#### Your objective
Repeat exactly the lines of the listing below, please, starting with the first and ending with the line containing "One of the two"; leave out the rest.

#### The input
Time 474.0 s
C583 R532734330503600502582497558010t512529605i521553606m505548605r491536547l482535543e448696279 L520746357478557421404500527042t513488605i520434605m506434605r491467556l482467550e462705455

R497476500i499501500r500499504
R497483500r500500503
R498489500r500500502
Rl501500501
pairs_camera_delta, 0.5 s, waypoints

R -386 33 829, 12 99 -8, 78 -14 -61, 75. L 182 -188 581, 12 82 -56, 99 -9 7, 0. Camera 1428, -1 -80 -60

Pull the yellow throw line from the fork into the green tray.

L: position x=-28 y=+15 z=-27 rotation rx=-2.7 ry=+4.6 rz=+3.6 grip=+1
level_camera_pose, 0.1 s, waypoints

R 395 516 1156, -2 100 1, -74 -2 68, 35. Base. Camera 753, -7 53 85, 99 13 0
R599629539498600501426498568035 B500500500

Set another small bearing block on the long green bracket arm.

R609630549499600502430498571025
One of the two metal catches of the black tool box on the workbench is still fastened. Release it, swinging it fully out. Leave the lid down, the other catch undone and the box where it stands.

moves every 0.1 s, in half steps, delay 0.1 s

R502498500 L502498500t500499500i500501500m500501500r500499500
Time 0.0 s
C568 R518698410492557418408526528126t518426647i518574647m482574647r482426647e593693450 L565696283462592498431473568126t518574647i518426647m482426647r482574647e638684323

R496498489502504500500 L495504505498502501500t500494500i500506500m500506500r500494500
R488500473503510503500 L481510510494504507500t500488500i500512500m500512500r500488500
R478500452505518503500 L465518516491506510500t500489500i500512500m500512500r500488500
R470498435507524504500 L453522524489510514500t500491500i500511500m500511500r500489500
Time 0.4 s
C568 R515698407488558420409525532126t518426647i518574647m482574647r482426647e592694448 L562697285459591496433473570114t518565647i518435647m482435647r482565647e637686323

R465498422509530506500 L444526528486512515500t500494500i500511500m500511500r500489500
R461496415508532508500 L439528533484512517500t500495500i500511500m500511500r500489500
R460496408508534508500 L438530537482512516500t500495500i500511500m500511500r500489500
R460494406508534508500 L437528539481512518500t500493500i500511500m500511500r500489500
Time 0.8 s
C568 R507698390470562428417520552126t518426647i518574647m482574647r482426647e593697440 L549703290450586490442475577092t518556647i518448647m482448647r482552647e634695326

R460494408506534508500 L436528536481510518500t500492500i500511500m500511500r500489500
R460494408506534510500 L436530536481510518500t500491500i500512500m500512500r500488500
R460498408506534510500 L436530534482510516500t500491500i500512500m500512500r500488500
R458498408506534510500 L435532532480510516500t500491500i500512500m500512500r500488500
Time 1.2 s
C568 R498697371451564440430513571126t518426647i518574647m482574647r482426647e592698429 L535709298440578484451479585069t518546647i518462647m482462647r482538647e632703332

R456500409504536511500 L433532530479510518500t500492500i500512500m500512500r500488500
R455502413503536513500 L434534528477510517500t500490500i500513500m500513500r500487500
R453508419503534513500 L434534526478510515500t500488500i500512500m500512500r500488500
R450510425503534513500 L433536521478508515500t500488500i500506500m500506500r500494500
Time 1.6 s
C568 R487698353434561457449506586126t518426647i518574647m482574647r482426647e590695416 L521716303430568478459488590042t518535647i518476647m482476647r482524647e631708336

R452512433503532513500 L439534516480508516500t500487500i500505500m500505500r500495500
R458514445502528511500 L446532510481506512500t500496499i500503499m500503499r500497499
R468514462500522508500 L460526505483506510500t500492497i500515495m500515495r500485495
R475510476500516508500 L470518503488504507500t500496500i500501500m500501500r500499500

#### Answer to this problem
Time 474.0 s
C583 R532734330503600502582497558010t512529605i521553606m505548605r491536547l482535543e448696279 L520746357478557421404500527042t513488605i520434605m506434605r491467556l482467550e462705455

R497476500i499501500r500499504
R497483500r500500503
R498489500r500500502
Rl501500501
pairs_camera_delta, 0.5 s, waypoints

R -386 33 829, 12 99 -8, 78 -14 -61, 75. L 182 -188 581, 12 82 -56, 99 -9 7, 0. Camera 1428, -1 -80 -60

Pull the yellow throw line from the fork into the green tray.

L: position x=-28 y=+15 z=-27 rotation rx=-2.7 ry=+4.6 rz=+3.6 grip=+1
level_camera_pose, 0.1 s, waypoints

R 395 516 1156, -2 100 1, -74 -2 68, 35. Base. Camera 753, -7 53 85, 99 13 0
R599629539498600501426498568035 B500500500

Set another small bearing block on the long green bracket arm.

R609630549499600502430498571025
One of the two metal catches of the black tool box on the workbench is still fastened. Release it, swinging it fully out. Leave the lid down, the other catch undone and the box where it stands.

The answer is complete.